How many constellations can you see on the 18th-century globe in the P.C. Hooft Room of the Muiderslot? Taurus, Cancer, Leo and Gemini: they are all on it.
Century-old knowledge in a new guise

Globe filled with constellations

This celestial globe from 1711 shows a detailed map of the night sky as it was known then. The globe shows where stars and constellations are in the sky. But whether such a globe really helped in making distant journeys remains to be seen.

Even well before the seventeenth century, ship captains were using the stars to find their way at sea. By looking at the position of stars and planets, they could determine where they were. When cartography began to develop greatly in the Netherlands, this knowledge was increasingly recorded.

Invention of the telescope

Accurate celestial globes

With the invention of the telescope in the seventeenth century, sailors were able to observe even more stars and better record their positions. Captains and helmsmen were instructed during their voyages to record observations of celestial bodies. This information was used by cartographers, who were thus able to create increasingly accurate maps and globes.

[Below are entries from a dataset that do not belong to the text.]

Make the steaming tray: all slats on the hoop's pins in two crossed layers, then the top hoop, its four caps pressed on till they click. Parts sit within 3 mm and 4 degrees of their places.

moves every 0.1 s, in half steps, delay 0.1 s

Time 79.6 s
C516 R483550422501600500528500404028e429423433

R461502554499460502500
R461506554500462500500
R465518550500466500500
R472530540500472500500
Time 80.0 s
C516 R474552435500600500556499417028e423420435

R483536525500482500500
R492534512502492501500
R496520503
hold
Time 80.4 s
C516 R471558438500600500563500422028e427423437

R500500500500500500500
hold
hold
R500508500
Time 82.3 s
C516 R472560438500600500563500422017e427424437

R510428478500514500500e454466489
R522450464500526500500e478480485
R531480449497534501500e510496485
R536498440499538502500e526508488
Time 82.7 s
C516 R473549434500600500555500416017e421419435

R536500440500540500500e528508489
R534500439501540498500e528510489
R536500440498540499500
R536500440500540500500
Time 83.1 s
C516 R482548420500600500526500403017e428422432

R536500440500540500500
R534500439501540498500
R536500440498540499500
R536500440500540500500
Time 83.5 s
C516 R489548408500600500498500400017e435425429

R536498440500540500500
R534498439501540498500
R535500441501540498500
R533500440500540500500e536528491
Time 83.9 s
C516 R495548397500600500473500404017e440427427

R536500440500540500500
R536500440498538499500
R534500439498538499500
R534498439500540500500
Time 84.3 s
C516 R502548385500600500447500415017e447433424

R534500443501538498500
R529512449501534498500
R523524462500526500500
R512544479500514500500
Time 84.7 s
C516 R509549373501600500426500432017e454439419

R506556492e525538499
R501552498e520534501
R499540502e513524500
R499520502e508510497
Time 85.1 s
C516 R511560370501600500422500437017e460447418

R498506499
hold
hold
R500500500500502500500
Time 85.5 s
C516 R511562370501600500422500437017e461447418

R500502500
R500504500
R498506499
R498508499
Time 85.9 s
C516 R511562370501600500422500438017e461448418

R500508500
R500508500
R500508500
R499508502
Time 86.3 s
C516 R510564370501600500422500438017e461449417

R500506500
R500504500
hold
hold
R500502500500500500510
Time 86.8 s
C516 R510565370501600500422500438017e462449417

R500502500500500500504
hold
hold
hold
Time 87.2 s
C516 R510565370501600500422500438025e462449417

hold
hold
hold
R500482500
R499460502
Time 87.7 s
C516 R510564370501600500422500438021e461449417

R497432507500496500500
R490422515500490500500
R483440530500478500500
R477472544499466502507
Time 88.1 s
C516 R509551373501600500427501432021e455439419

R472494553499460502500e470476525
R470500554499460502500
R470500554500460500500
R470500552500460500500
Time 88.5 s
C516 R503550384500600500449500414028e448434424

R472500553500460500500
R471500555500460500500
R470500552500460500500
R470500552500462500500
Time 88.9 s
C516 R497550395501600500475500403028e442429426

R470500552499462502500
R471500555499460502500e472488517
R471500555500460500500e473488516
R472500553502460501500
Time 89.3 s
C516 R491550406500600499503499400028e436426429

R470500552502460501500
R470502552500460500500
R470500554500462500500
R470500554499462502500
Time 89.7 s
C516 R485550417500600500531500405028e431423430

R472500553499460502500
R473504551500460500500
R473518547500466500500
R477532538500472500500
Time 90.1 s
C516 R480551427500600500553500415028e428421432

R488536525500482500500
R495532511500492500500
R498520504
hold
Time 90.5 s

The Dutch cartographer Gerard Valck made several celestial globes at the beginning of the eighteenth century based on these new insights. The 1711 celestial globe you see in the Muiderslot is an example. It probably also included an earth globe, as globes were usually sold as a pair.

Decayed and eaten by cockroaches

Awkward size

Although helmsmen contributed much to the development of globes, they themselves rarely used them on board. Globes had an awkward size, were fragile, and the chart image was often not detailed enough for navigation at sea.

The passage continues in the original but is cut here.